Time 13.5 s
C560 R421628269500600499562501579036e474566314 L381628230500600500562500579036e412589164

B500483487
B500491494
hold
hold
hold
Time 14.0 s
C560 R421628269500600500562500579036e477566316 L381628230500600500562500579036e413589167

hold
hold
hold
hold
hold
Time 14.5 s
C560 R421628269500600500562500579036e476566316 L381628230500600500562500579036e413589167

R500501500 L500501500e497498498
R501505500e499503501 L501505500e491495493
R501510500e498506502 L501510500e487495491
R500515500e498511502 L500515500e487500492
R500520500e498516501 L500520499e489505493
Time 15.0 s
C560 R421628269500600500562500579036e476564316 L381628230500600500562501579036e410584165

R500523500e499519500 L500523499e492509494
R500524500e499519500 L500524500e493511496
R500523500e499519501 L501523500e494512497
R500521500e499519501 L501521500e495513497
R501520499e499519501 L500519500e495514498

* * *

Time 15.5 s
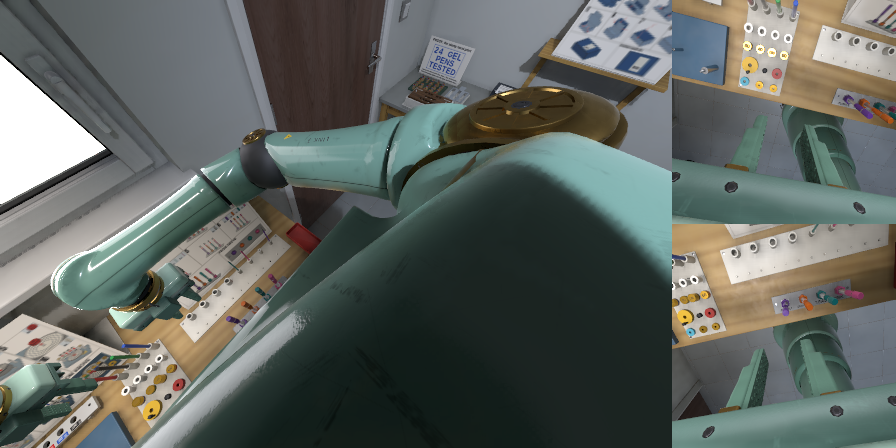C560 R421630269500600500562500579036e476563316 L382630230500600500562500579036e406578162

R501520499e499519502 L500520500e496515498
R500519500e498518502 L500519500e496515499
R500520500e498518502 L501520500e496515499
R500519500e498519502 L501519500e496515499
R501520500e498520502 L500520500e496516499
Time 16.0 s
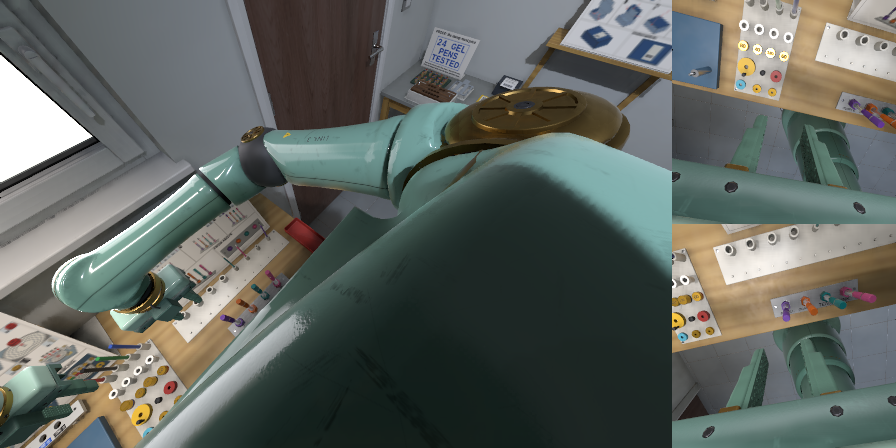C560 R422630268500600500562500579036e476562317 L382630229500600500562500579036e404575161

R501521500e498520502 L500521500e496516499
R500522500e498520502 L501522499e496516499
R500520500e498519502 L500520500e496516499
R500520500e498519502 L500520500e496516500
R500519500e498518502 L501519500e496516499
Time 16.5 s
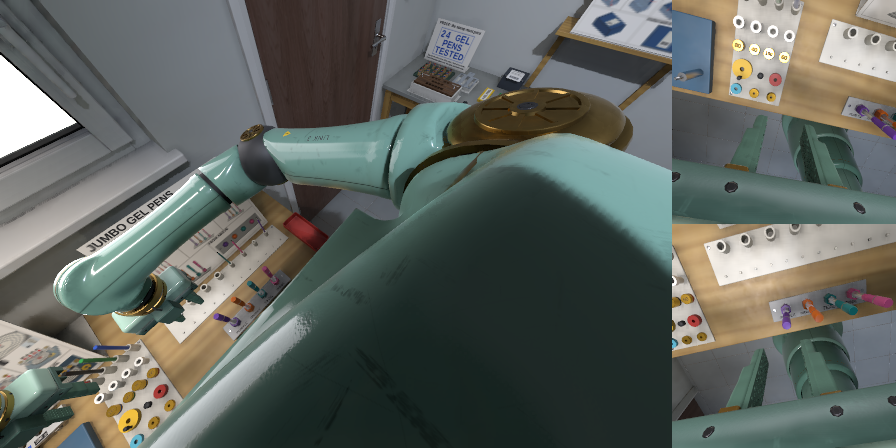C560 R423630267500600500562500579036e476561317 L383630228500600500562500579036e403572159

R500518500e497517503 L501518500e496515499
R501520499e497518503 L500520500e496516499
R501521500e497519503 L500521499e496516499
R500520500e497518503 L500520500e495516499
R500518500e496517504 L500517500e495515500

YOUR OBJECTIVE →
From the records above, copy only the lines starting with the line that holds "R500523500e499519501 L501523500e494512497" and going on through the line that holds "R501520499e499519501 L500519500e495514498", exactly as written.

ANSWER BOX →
R500523500e499519501 L501523500e494512497
R500521500e499519501 L501521500e495513497
R501520499e499519501 L500519500e495514498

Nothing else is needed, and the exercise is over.